History

Great Britain
- Name: Caroline
- Builder: France
- Launched: 1792
- Acquired: 1794 by purchase of a prize
- Fate: Foundered 2 February 1801

General characteristics
- Tons burthen: 286, or 290 (bm)
- Complement: 35
- Armament: 2 × 6-pounder guns + 16 × 12-pounder carronades

= Caroline (1794 ship) =

Caroline was a ship launched in France in 1792, possibly under another name. She was taken in prize in 1794 and sailed first as a West Indiaman, then as a whaler in the British southern whale fishery, and finally as a slave ship in the triangular trade in enslaved people. She was lost in 1801, after she had delivered her captives to Kingston, Jamaica on her second voyage from Africa.

==Career==
Caroline first appeared in Lloyd's Register (LR) in 1794.

| Year | Master | Owner | Trade | Source |
|---|---|---|---|---|
| 1794 | M'Clanahan | F.Hall | London-Guadeloupe | LR |
| 1797 | M'Clanahan G.Quested | F.Hall S.Enderby | London-Marinique London–South Seas | LR |

Whaler: Samuel Enderby & Sons purchased Caroline in 1796 and sent her to whale in the British southern whale fishery. Captain George Quested sailed in 1796, bound for the Pacific. In mid-1797 Caroline was at the Galapagos Islands. She returned to London on 21 October 1798.

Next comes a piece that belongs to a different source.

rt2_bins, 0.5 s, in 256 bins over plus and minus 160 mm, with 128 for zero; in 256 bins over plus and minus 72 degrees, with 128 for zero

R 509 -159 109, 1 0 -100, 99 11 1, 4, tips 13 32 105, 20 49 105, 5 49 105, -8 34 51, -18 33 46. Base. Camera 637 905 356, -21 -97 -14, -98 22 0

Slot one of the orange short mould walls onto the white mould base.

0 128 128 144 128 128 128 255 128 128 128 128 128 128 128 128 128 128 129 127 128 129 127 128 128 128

During the voyage Carolines master changed from Quested to Bristow, and it was Bristow who brought her into Gravesend. In 1799, Quested had replaced Abraham Bristow as master of . Bristow had been master of Speedy between 1797 and 1798. Both Speedy and Caroline were sailing for Enderby.

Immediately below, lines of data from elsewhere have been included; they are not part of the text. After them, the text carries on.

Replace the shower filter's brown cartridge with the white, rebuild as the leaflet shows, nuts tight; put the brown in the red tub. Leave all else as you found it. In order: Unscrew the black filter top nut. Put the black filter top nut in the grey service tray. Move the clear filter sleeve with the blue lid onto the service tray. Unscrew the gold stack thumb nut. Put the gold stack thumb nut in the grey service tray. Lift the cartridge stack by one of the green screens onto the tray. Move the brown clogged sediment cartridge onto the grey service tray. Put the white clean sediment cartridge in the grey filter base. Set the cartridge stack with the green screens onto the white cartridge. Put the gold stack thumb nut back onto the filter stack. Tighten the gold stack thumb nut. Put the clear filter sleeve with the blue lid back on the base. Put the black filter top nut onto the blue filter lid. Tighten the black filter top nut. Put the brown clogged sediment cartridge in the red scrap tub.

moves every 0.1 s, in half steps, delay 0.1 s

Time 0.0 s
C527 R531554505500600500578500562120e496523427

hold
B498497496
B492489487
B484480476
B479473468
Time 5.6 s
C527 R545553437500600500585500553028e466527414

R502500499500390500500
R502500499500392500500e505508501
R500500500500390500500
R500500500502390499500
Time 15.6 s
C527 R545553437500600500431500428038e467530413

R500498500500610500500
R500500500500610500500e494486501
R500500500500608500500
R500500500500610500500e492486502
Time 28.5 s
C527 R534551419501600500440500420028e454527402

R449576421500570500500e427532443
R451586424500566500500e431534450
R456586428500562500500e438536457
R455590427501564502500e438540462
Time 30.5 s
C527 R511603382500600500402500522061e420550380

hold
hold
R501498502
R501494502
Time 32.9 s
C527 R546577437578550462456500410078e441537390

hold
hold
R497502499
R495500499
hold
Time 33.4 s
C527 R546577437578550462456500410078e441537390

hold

Carolines ownership changed. Her new owners sailed her from Liverpool to carry captives from West Africa to the West Indies.

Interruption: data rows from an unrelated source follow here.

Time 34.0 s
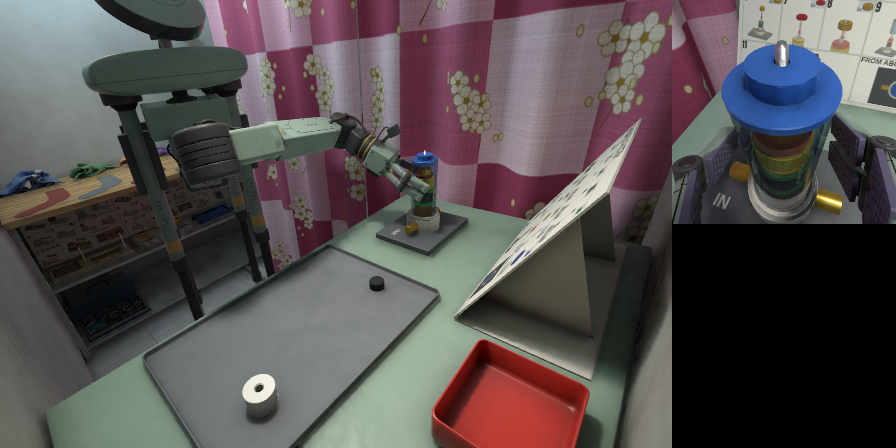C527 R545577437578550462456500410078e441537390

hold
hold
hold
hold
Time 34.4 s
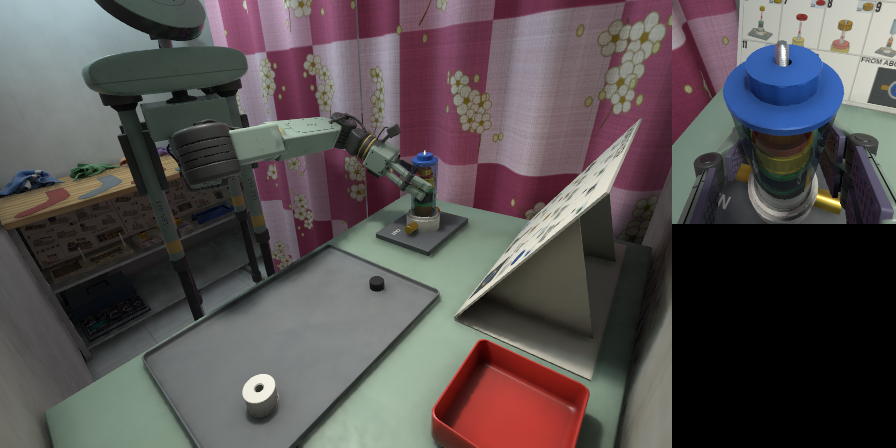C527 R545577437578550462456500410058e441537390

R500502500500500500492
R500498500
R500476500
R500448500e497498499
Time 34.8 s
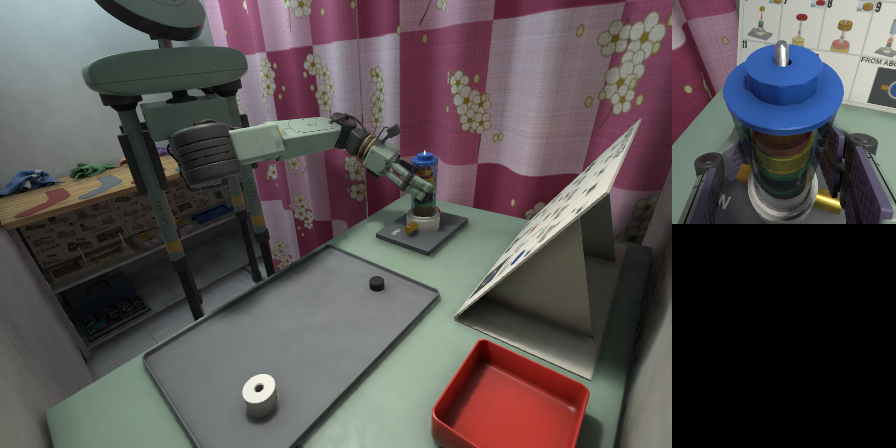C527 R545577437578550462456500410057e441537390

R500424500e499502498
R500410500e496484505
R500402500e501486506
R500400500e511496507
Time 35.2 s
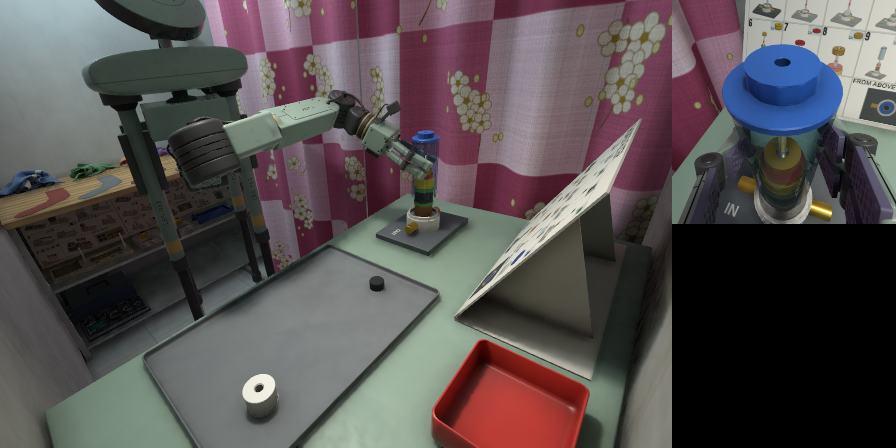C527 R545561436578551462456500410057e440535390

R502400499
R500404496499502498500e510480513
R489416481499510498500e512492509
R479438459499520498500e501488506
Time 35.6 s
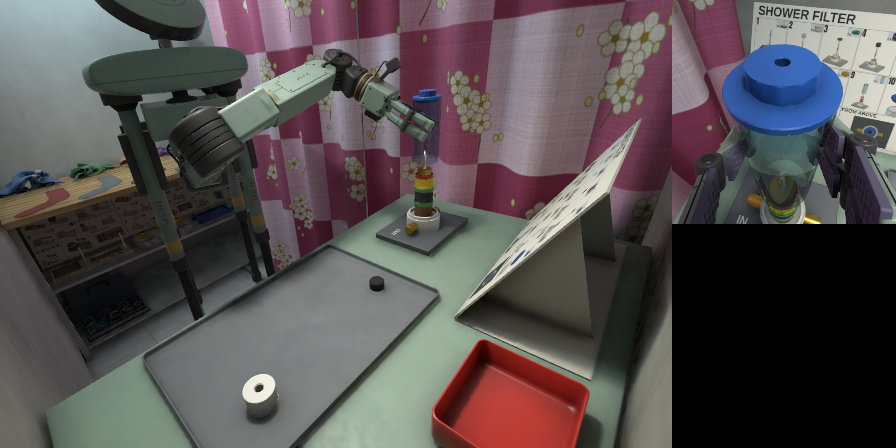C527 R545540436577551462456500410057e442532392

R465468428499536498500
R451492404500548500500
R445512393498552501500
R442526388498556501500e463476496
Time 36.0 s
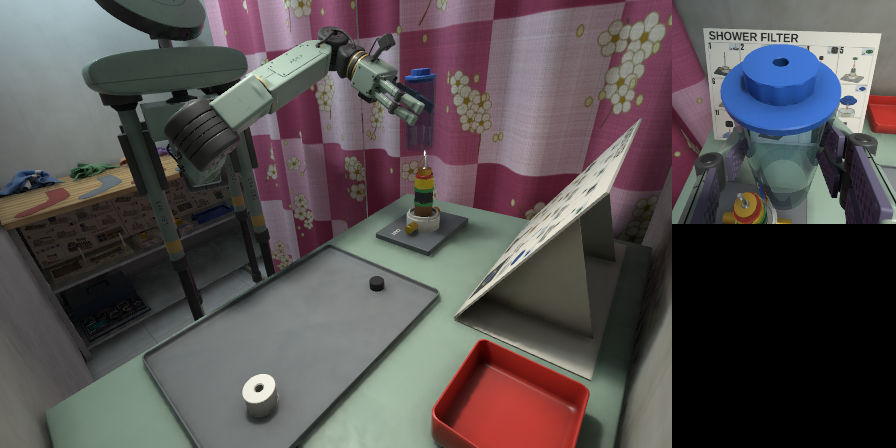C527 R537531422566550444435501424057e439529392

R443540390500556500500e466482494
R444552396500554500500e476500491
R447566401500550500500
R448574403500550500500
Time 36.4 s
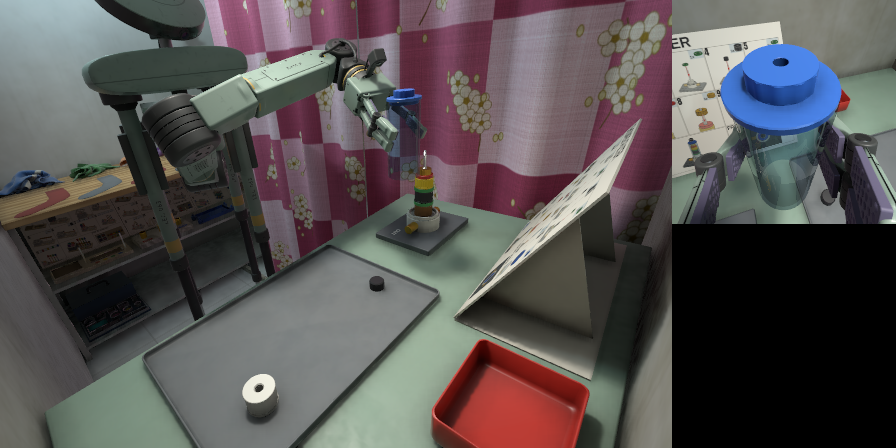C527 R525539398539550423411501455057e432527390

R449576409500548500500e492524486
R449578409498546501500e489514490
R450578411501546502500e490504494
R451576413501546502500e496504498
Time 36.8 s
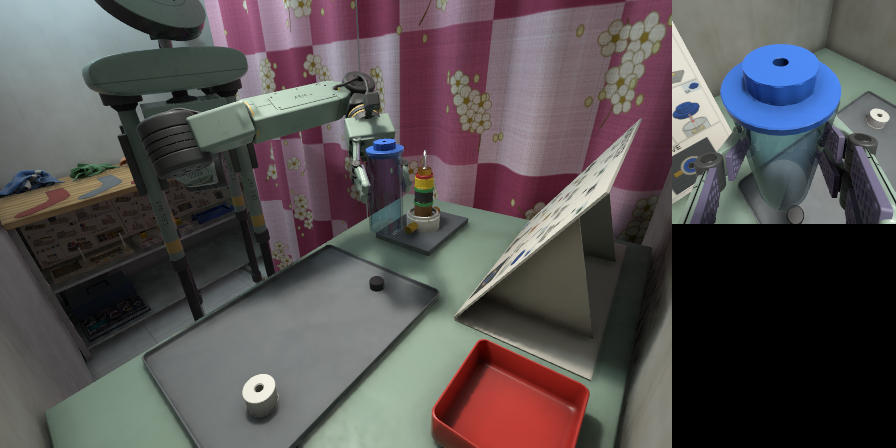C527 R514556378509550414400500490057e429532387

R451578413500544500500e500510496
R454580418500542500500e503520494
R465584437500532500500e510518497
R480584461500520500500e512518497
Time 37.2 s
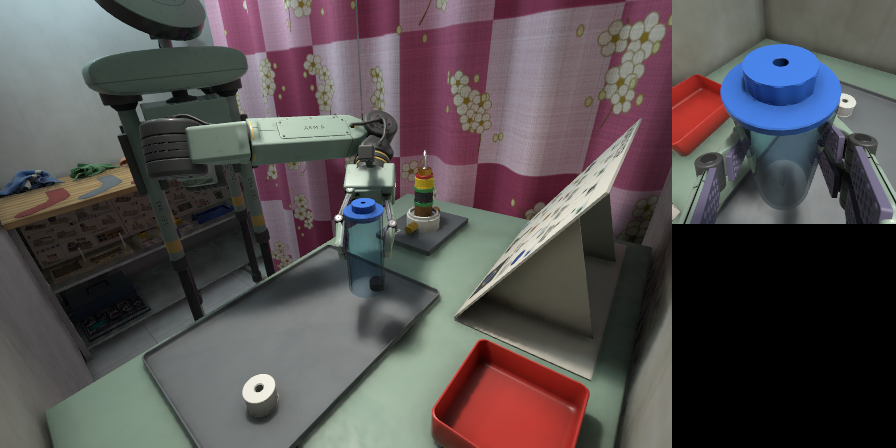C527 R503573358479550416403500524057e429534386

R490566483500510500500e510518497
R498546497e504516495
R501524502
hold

| Year | Master | Owner | Trade | Source |
|---|---|---|---|---|
| 1800 | W.Finlay | S.Clarke | Liverpool–Africa | Register of Shipping (RS) |

1st voyage transporting enslaved people (1799–1800): Captain William Findlay (or Finlay) acquired a letter of marque on 17 April 1799. He sailed for West Africa on 14 May 1799. In 1799, 156 vessels sailed from English ports to acquire and transport enslaved people; 134 of these vessels sailed from Liverpool. Caroline acquired captives at Bonny and arrived at Kingston, Jamaica, 9 November with 426 captives. She sailed from Kingston on 10 December and arrived back at Liverpool 27 January 1800. She had left Liverpool with 41 crew members and suffered three crew deaths on the voyage.

2nd voyage transporting enslaved people (1800–1801): Captain Findlay sailed from Liverpool on 6 May 1800, bound for West Africa. In 1800, 133 vessels sailed from English ports to acquire and transport enslaved people; 120 of these vessels sailed from Liverpool. Caroline left with 43 crew members. Caroline arrived at Kingston with 302 captives and 35 crew members. She had suffered four crew deaths on her voyage.

==Fate==
On 2 February 1801 Caroline, Finlay, master, was lost at Jamaica. Her crew were saved, as were the mails. Caroline had developed a leak as she set out that immediately overwhelmed the pumps, forcing the crew to abandon her. The packet took the mails to Falmouth. Princess Amelia, Captain Bryant, sailed from Jamaica on 8 February and arrived at Falmouth on 22 March.

A key source reports that in 1801, 23 British vessels in the triangular trade were lost, though it does not report any as having been lost on the last or homeward leg of their voyage. It would take detailed research into vessels' individual histories to identify vessels lost homeward bound from the West Indies as Guineamen, or not. Although Caroline was lost to the perils of the sea, during the period 1793 to 1807, war, rather than maritime hazards or resistance by the captives, was the greatest cause of vessel losses among British vessels engaged in the transportation of enslaved people.